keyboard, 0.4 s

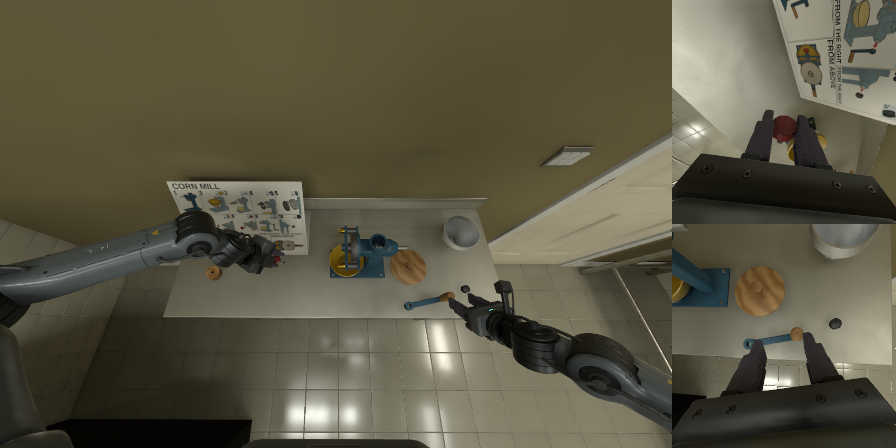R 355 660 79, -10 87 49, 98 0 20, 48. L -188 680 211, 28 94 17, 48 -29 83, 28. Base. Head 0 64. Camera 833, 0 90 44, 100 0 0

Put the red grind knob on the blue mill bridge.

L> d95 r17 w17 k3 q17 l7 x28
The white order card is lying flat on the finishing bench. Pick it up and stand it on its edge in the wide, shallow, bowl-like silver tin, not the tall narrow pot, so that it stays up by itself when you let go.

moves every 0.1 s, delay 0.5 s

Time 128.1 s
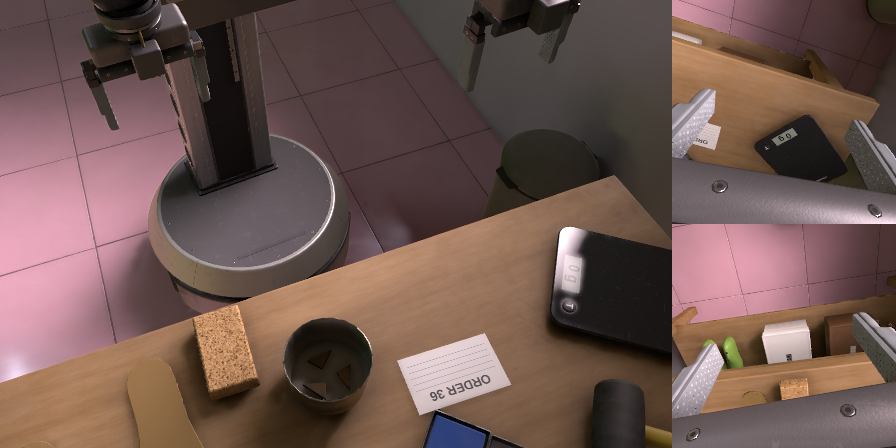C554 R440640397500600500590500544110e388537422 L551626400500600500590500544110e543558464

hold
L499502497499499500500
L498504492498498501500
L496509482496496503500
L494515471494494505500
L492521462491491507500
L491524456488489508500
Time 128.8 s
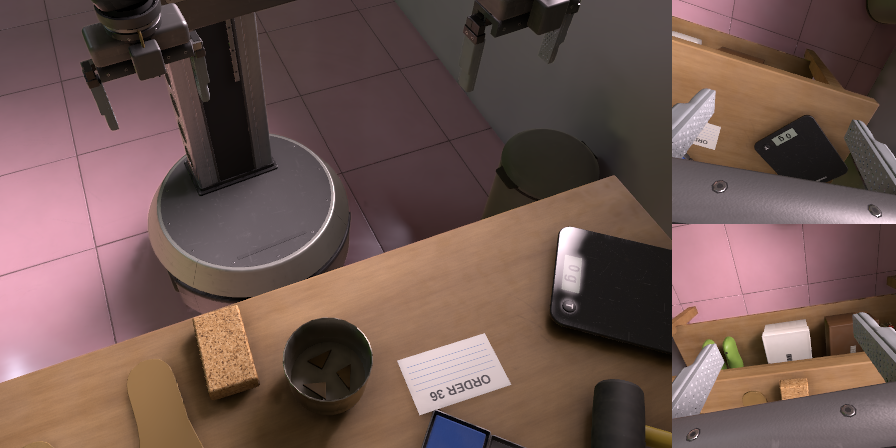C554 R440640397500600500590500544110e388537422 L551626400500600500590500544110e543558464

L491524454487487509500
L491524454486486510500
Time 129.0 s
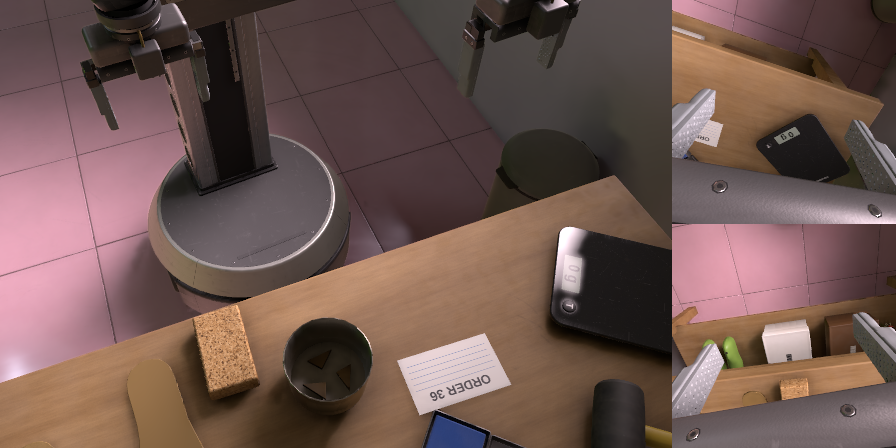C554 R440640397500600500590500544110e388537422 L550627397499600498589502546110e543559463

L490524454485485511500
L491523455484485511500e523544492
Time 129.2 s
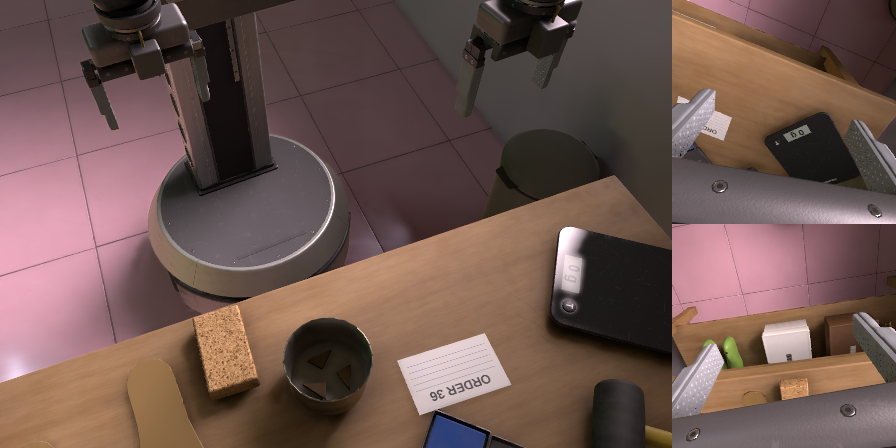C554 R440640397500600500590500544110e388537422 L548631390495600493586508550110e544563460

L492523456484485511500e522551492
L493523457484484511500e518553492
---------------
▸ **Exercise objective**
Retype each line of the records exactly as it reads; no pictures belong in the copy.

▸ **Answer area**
keyboard, 0.4 s

R 355 660 79, -10 87 49, 98 0 20, 48. L -188 680 211, 28 94 17, 48 -29 83, 28. Base. Head 0 64. Camera 833, 0 90 44, 100 0 0

Put the red grind knob on the blue mill bridge.

L> d95 r17 w17 k3 q17 l7 x28
The white order card is lying flat on the finishing bench. Pick it up and stand it on its edge in the wide, shallow, bowl-like silver tin, not the tall narrow pot, so that it stays up by itself when you let go.

moves every 0.1 s, delay 0.5 s

Time 128.1 s
C554 R440640397500600500590500544110e388537422 L551626400500600500590500544110e543558464

hold
L499502497499499500500
L498504492498498501500
L496509482496496503500
L494515471494494505500
L492521462491491507500
L491524456488489508500
Time 128.8 s
C554 R440640397500600500590500544110e388537422 L551626400500600500590500544110e543558464

L491524454487487509500
L491524454486486510500
Time 129.0 s
C554 R440640397500600500590500544110e388537422 L550627397499600498589502546110e543559463

L490524454485485511500
L491523455484485511500e523544492
Time 129.2 s
C554 R440640397500600500590500544110e388537422 L548631390495600493586508550110e544563460

L492523456484485511500e522551492
L493523457484484511500e518553492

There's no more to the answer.